Port Isabel was a seaport established on Port Isabel Slough in 1865 during the American Civil War in Sonora, Mexico in the mouth of the Colorado River on the Gulf of California. It was founded to support the increased river traffic caused by the gold rush that began in 1862 on the Colorado River and the Yuma Quartermaster Depot newly established in 1864 to support the Army posts in the Arizona Military District. The slough was discovered in 1865 by the Captain W. H. Pierson of the schooner Isabel, that first used the slough to transfer its cargo to steamboats safe from the tidal bore of the Colorado River. Shortly afterward Port Isabel was established 3 miles up the slough and replaced Robinson's Landing as the place where cargo was unloaded in the river from seagoing craft on to flat bottomed steamboats of the Colorado River and carried up to Fort Yuma and points further north on the river.

By 1867, Port Isabel, was situated on Port Isabel Slough whose mouth lay to the east of the main channel of the Colorado River on its channel east of Montague Island about 21/2 miles from its entrance, at the first good landing place, the shores below being of very soft mud. Port Isabel, served as a location for repairing the river steamers and barges at a location about 2 miles above Port Isabel on what was called Shipyard Slough that became the site called Ship Yard, which had a few frame buildings, a dry dock and a ship way where steamboats could be constructed or repaired.

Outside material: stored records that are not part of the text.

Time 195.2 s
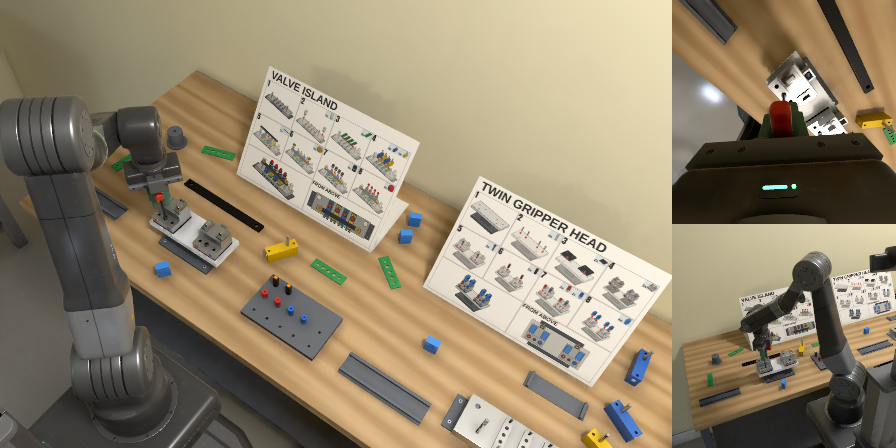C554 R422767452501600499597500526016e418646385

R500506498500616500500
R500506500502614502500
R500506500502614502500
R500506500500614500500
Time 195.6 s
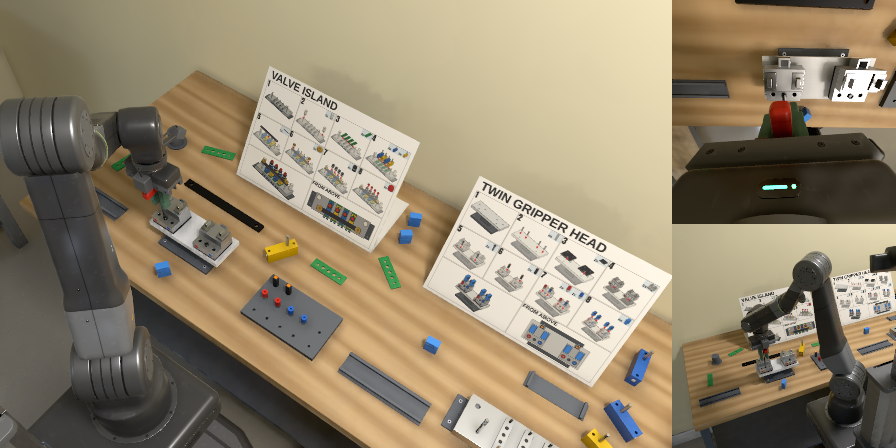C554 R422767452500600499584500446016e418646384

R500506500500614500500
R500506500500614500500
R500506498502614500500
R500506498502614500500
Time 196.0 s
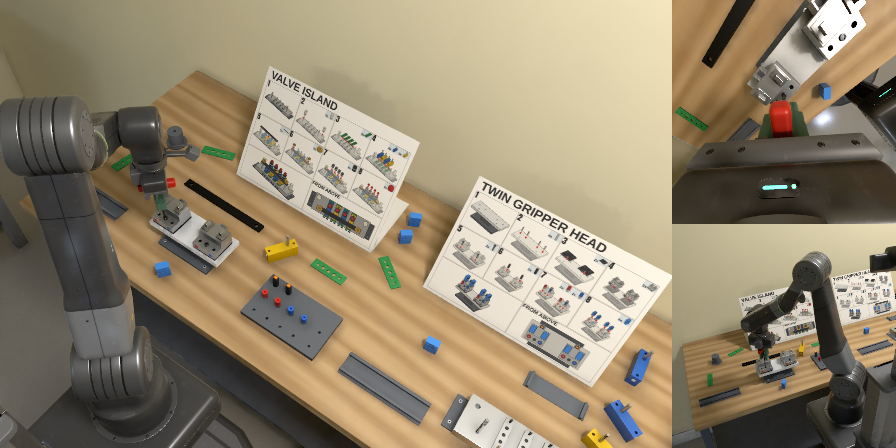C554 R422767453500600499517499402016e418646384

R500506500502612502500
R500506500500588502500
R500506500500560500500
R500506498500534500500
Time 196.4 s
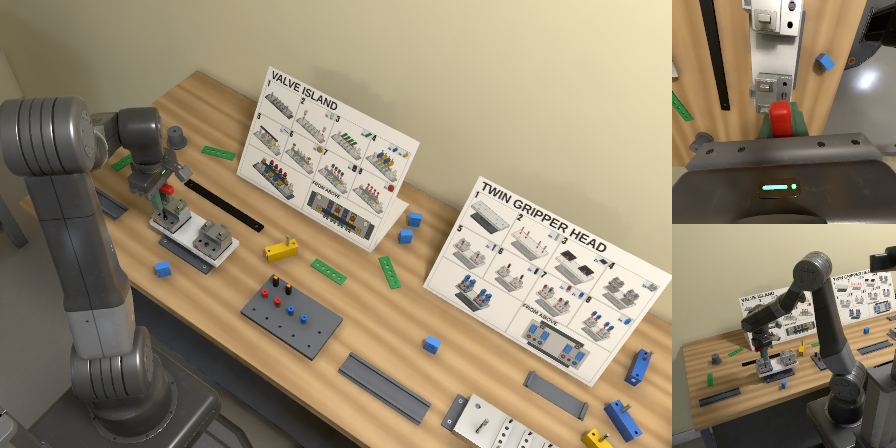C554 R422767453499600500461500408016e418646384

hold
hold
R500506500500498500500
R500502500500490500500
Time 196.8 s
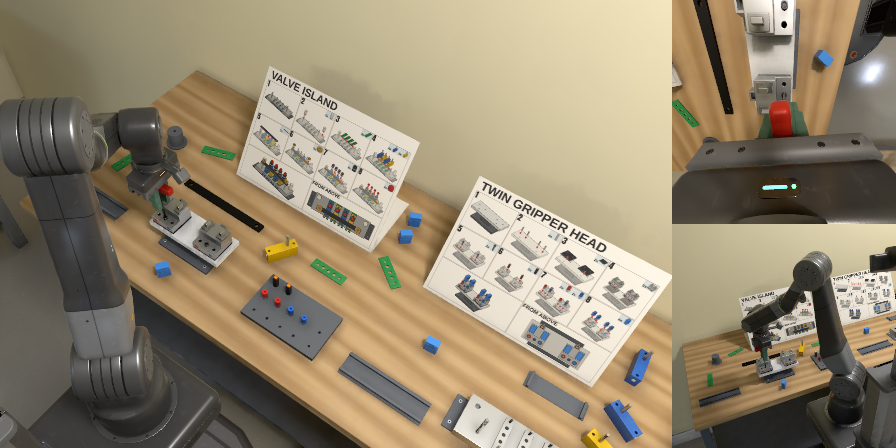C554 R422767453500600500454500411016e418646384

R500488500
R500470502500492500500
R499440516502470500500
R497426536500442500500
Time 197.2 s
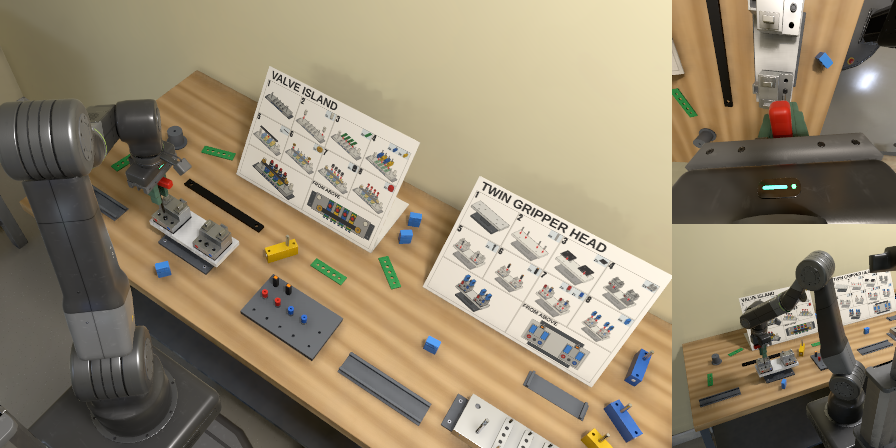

The arrival of the Southern Pacific Railroad in Yuma in 1877 signaled the end of Port Isabel. Trade by sea was replaced with cargo carried by rail. In 1877, George Alonzo Johnson sold his Colorado Steam Navigation Company to the Southern Pacific Railroad. Yuma then became the head of navigation for steamboats operating on the river. Port Isabel was abandoned by 1879, its shipyard being moved to Yuma, Arizona.